Neonatal Marfan Syndrome: Report of Two Cases

Yazdan Ghandi 1, Keyhan SZanjani 1,2,*, Seyed-Eshagh Mazhari-Mousavi 1, Nima Parvaneh 1,2
PMCID: PMC3575003  PMID: 23549323

Abstract

Background

Neonatal Marfan syndrome is a rare and severe phenotype of this disease. A poor prognosis is anticipated due to the high probability of congestive heart failure, and mitral and tricuspid regurgitations with suboptimal response to medical therapy and difficulties in surgical management at an early age.

Case Presentation

We present two consecutive patients with this disease who are the first reported cases from Iran to the best of our knowledge. Unfortunately both of them died shortly after diagnosis.

Conclusion

Neonatal Marfan syndrome is reported from Iran and has a poor prognosis like the patients reported from elsewhere.

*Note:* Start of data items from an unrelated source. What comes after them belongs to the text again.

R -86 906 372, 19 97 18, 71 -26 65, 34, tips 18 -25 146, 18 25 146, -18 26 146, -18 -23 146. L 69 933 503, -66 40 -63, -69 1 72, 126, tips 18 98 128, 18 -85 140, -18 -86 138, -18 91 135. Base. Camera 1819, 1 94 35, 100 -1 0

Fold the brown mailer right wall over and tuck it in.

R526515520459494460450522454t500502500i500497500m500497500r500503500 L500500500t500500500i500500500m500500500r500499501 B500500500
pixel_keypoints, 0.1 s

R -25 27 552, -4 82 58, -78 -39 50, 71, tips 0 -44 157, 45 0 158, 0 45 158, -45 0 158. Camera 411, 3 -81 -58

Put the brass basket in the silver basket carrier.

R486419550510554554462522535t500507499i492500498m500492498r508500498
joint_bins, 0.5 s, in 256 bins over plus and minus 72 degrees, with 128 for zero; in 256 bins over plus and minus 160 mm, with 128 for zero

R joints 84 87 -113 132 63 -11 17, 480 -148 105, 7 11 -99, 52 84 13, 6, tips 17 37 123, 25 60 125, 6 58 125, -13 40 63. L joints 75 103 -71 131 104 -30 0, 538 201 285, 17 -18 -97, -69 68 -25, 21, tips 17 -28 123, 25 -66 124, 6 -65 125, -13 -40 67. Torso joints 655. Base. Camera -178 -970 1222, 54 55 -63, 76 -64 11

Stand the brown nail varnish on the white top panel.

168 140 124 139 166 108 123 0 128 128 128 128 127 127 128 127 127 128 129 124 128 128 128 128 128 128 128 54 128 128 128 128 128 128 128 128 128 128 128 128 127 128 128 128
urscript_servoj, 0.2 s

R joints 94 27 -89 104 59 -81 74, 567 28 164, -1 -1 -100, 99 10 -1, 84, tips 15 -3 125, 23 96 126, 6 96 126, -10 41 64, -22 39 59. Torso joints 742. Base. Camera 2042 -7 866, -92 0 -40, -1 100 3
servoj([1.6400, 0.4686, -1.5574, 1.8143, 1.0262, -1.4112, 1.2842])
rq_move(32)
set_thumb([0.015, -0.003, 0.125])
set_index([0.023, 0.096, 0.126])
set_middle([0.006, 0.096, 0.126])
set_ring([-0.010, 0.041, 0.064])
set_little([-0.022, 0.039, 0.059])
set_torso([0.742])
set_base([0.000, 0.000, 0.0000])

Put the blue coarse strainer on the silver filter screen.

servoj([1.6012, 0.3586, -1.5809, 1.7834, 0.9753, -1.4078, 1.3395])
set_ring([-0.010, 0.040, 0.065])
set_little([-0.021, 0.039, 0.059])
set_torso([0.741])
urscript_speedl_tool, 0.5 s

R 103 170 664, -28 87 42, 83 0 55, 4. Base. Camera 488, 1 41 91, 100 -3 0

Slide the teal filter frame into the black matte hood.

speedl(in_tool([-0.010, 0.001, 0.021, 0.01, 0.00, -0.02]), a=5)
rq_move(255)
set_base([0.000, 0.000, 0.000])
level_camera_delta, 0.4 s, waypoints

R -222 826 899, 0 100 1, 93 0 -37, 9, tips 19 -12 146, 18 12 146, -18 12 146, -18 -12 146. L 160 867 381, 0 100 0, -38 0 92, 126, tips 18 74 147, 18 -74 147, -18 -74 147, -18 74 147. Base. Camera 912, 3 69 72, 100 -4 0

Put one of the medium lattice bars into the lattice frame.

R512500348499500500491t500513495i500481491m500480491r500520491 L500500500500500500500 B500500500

Keywords: Marfan Syndrome, Ghent Criteria, Congestive Heart Failure, Neonate

Introduction

Marfan syndrome (MFS) is an autosomal dominant genetic disorder with skeletal, cardiac and ocular involvement. Mutations in the fibrillin-1 gene (FBN1) on chromosome 15 are responsible for the development of MFS. Complete picture of the syndrome is age-dependant and seldom occurs in younger ages. However, MFS is rarely presented in the neonatal period (Neonatal Marfan syndrome, NMFS). NMFS is the severest phenotype of this disease and has a poor prognosis [1]. The main reason for death is congestive heart failure (CHF) in contrast to the classic MFS. We report on two patients with NMFS who are the first reported from Iran to the best of our knowledge.

Case Presentations

Case 1

A 47-day old male infant was referred due to respiratory distress, food intolerance and weight loss. He was born after 40 weeks of gestation through cesarian section due to fetal bradycardia. He weighed 2800 grams at birth, and had Apgar scores of 7 and 9 at the first and 5th minute, respectively. He was the second child of the family. His mother had an uneventful pregnancy. Ultrasonography reported no abnormality in the fetus. His parents were first cousins. The father had normal body habitus (85 kg, 182 cm), normal echocardiographic results (aortic root 2.53 cm, no mitral abnormality) and normal eye examination. The mother (75 kg, 163 cm, aortic root 1.9 cm) and the only sibling (16.5 kg, 112 cm, aortic root 1.66 cm) were normal as well.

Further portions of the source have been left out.